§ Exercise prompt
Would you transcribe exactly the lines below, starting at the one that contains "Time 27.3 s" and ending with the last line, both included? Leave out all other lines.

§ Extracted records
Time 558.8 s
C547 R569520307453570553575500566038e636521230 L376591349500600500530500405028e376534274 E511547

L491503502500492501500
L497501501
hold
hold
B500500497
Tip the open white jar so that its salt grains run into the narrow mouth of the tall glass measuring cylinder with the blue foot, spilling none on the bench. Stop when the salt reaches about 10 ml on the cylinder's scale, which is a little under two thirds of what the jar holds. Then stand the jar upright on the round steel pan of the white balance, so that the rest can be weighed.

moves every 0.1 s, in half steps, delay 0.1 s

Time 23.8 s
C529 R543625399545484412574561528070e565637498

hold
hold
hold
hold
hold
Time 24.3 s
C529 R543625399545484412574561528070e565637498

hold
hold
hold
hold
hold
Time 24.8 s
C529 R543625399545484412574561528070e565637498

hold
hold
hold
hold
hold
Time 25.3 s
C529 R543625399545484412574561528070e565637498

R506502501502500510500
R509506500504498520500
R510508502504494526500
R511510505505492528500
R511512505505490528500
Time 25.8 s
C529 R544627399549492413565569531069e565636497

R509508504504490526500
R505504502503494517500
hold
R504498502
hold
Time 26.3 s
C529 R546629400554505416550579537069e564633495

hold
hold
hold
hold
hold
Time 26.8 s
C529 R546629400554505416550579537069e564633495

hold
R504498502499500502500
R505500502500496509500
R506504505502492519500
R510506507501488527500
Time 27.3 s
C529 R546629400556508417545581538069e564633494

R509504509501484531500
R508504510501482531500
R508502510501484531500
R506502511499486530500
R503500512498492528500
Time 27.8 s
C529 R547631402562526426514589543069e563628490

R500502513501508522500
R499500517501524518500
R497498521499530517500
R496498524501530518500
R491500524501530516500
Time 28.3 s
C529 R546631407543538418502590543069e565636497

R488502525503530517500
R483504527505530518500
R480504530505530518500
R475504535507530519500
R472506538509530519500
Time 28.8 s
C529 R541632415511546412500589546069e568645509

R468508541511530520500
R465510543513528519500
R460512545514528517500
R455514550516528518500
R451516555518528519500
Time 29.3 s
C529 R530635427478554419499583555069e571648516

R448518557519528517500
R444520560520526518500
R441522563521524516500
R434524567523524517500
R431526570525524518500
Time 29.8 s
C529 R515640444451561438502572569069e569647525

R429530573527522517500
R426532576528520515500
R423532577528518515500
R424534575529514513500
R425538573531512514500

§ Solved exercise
Time 27.3 s
C529 R546629400556508417545581538069e564633494

R509504509501484531500
R508504510501482531500
R508502510501484531500
R506502511499486530500
R503500512498492528500
Time 27.8 s
C529 R547631402562526426514589543069e563628490

R500502513501508522500
R499500517501524518500
R497498521499530517500
R496498524501530518500
R491500524501530516500
Time 28.3 s
C529 R546631407543538418502590543069e565636497

R488502525503530517500
R483504527505530518500
R480504530505530518500
R475504535507530519500
R472506538509530519500
Time 28.8 s
C529 R541632415511546412500589546069e568645509

R468508541511530520500
R465510543513528519500
R460512545514528517500
R455514550516528518500
R451516555518528519500
Time 29.3 s
C529 R530635427478554419499583555069e571648516

R448518557519528517500
R444520560520526518500
R441522563521524516500
R434524567523524517500
R431526570525524518500
Time 29.8 s
C529 R515640444451561438502572569069e569647525

R429530573527522517500
R426532576528520515500
R423532577528518515500
R424534575529514513500
R425538573531512514500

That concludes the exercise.